Carlos y la trampa del rango prematuro
Carlos aplicó a una vacante de ejecutivo de ventas en Bimbo, en la Ciudad de México. Tenía buena experiencia y había investigado bien: el mercado pagaba entre $16,000 y $21,000 para ese puesto.
Cuando le preguntaron su expectativa, Carlos respondió: "Estoy pensando en algo entre $16,000 y $21,000."
La reclutadora escuchó. Y ofreció $16,500.
Ese es el problema de dar un rango antes de tiempo: el entrevistador siempre se queda con el número más bajo. Tú lo pusiste sobre la mesa. Ellos solo lo tomaron.
Lo que Carlos debió decir era algo así:
"Estoy buscando $20,500 mensuales, considerando el nivel del puesto y mi historial en ventas B2B. Puedo ser flexible si el paquete de compensación lo justifica."
Un número. Una razón. Una apertura. Así de simple.
Errores comunes que cuestan dinero
Decir "lo que me puedan dar" Esto no es humildad. Es señal de que no sabes cuánto vales. El entrevistador lo interpreta como permiso para ofrecer poco.
Pedir disculpas por tu número Frases como "no sé si sea mucho pero..." o "sé que es bastante pero..." debilitan tu posición antes de terminar la oración. Di tu número sin prefacios.
Dar un rango muy amplio Decir "entre $12,000 y $20,000" no dice nada útil. Muestra que no tienes claridad. Y como ya vimos, siempre se quedan con el número más bajo.
Dar el número y luego justificarlo de más Una razón breve es suficiente. Si sigues hablando nerviosamente, empiezas a negociar contra ti mismo. Di tu frase, termínala, y espera.
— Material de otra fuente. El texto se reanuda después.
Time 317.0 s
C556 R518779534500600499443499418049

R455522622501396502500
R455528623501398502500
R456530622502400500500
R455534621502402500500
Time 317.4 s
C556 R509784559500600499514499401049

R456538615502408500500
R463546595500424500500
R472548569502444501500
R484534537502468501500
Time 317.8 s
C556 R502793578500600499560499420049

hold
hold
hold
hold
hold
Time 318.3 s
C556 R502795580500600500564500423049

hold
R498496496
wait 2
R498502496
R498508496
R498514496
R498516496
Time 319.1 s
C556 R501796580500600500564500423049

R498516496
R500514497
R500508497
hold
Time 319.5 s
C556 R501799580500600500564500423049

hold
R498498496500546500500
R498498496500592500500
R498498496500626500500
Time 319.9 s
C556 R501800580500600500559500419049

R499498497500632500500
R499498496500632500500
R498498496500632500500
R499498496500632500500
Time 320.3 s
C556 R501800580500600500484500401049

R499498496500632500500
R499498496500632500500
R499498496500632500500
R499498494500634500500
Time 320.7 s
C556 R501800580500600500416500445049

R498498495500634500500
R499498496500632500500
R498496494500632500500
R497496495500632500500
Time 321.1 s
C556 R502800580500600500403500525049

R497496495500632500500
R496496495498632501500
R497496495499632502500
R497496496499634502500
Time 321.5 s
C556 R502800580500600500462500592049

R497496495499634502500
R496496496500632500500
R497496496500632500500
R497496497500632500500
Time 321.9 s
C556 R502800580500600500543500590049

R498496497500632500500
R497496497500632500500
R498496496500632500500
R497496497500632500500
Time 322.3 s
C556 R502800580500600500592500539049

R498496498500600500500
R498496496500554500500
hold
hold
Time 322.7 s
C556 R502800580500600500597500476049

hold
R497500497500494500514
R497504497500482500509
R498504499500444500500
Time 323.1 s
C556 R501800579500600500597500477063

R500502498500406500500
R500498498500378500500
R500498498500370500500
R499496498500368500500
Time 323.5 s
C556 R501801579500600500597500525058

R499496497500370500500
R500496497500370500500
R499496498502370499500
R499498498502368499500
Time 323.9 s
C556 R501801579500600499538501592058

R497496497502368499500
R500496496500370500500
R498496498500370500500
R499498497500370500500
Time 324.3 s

No haber investigado Si no sabes el rango del mercado, cualquier número que digas suena inventado. La investigación previa es lo que le da peso a tu respuesta. Sin ella, hasta la mejor frase suena hueca.
Tu guión listo para usar
Antes de tu próxima entrevista, llena este guión con tus datos reales:
"Basándome en el mercado para [nombre del puesto] en [ciudad] y en mi experiencia de [X años / meses] en [área], estoy buscando [tu número de apertura] al mes. Estoy abierto a conversar si el paquete incluye [prestaciones relevantes]."
Ensáyalo en voz alta. De verdad. Frente al espejo o con alguien de confianza. La seguridad no viene de saber la frase de memoria. Viene de haberla dicho en voz alta varias veces.
Si sientes que $18,000 es mucho pedir, dilo de todas formas. La incomodidad desaparece con la práctica. Y cada vez que lo dices, suena más natural.
Lo que importa al final
Nadie va a rechazarte por pedir un salario justo y bien fundamentado. Las empresas esperan negociación. Lo que sí puede costarte una oferta es parecer inseguro, sin criterio o sin conocimiento del mercado.
Tu respuesta salarial no es solo una cifra. Es la primera muestra de cómo vas a representarte a ti mismo en ese trabajo. Dila con calma, con claridad y con la cabeza en alto.